A remarkable object lesson in the relation of over-population to lower standards of civilization was presented to the world early in May when the great general strike broke out in England. It will be recalled that the cause of the strike was the effort of the mine-owners to reduce the wages and increase the hours of the miners. The miners strenuously objected, and trade unions in other lines of industry joined in the fight. It was generally acknowledged that the condition of the miners was considerably worse than it had been in 1914 before the war. It was also conceded that mining was worse paid in England than other lines of work requiring equal skill and fewer privations. But the fact remained that there were 130,000 more miners than could be employed profitably in the industry, and that markets were lacking for English coal--markets that had been available before the war. The birth-rate of miners is higher than that in any other group in England, and it has been the habit of the miners to put their sons into their own industry. Whether England as a whole is over-populated or not, it is plain that the mining industry suffers from over-population and it is a problem beyond the wits of the wisest statesman to find a way out of the difficulty which will not cause wide suffering, and probably a very general lowering of the level of living for hundreds of thousands of English men, women and children.

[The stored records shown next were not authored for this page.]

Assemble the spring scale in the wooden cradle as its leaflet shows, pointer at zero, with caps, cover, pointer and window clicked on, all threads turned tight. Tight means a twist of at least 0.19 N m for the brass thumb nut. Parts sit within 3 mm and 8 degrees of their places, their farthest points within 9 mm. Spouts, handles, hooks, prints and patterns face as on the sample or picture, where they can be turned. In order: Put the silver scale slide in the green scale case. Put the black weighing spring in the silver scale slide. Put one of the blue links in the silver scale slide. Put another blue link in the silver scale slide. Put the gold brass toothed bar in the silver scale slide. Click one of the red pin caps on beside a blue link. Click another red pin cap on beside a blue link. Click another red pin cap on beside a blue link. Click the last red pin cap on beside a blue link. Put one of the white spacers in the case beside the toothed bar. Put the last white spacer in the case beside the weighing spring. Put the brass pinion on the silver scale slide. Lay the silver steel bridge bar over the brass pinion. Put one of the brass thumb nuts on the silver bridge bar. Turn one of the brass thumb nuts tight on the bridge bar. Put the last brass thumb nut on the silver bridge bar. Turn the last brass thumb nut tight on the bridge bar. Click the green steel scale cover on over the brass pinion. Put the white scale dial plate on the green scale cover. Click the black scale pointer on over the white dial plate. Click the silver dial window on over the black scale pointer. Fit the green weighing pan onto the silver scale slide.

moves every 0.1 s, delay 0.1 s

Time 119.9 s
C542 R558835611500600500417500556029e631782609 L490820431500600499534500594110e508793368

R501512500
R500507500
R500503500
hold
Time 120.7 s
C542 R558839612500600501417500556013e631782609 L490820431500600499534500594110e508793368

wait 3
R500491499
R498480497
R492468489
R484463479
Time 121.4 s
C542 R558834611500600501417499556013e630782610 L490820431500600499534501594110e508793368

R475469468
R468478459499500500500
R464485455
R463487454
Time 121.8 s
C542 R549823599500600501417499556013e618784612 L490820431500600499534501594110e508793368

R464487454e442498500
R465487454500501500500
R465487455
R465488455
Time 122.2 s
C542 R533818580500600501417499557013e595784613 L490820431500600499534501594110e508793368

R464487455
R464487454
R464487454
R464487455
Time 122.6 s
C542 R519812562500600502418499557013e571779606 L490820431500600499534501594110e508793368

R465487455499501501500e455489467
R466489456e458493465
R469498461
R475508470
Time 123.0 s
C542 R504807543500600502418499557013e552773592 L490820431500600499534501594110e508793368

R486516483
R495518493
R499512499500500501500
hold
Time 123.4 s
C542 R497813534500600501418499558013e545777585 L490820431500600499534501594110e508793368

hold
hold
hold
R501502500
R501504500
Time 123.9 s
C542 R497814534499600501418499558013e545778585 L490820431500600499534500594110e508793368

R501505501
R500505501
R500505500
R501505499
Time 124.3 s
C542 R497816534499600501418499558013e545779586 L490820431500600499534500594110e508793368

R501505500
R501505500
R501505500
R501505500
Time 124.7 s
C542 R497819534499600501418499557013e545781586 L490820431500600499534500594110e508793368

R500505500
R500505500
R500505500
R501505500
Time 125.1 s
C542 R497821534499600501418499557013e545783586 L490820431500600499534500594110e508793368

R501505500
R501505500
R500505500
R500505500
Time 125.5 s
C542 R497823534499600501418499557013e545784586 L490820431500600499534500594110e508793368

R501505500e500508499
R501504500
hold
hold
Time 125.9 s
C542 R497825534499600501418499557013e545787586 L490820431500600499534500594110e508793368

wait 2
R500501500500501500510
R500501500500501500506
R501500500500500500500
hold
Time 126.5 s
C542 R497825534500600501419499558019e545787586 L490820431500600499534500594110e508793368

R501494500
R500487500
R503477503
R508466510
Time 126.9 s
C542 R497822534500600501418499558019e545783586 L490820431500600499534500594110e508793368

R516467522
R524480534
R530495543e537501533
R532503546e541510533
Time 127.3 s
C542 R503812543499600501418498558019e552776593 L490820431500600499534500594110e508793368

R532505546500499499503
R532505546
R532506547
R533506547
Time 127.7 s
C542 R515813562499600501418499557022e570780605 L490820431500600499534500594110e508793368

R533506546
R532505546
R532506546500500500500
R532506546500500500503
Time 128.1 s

What is clearly discernible on a large scale for nations and industries is also equally true for families. Dr. C. O. Sauer, head of the Geography Department of the University of California, recently declared that a lower standard of living would help to solve the problem of finding food and shelter for the ever growing population of the world. It does not take a university professor to find out that too many children in the family of a working man means a lowering of standards for the whole family. The mother soon finds that it is impossible to give the large family as good food as she could easily supply to a smaller number. The house becomes congested. We read of "two rooms for a family of six," "man and wife and five children crowded into three rooms," and even of worse housing conditions--conditions which would not be tolerated in a public institution for our dependent poor. Educational standards have to be lowered. The children must leave school just as soon as they can get their working papers and the dream of a high school course fades away. Books, lectures, music, cultural possibilities become an almost absurd impossibility for the over-burdened mother and the hard-driven father of too large a family, while any continued sickness--so probably a contingency when people are underfed--breaks down their independence and lays a burden on the whole community. Does unrestrained reproduction destroy civilization? Ask mother, she knows!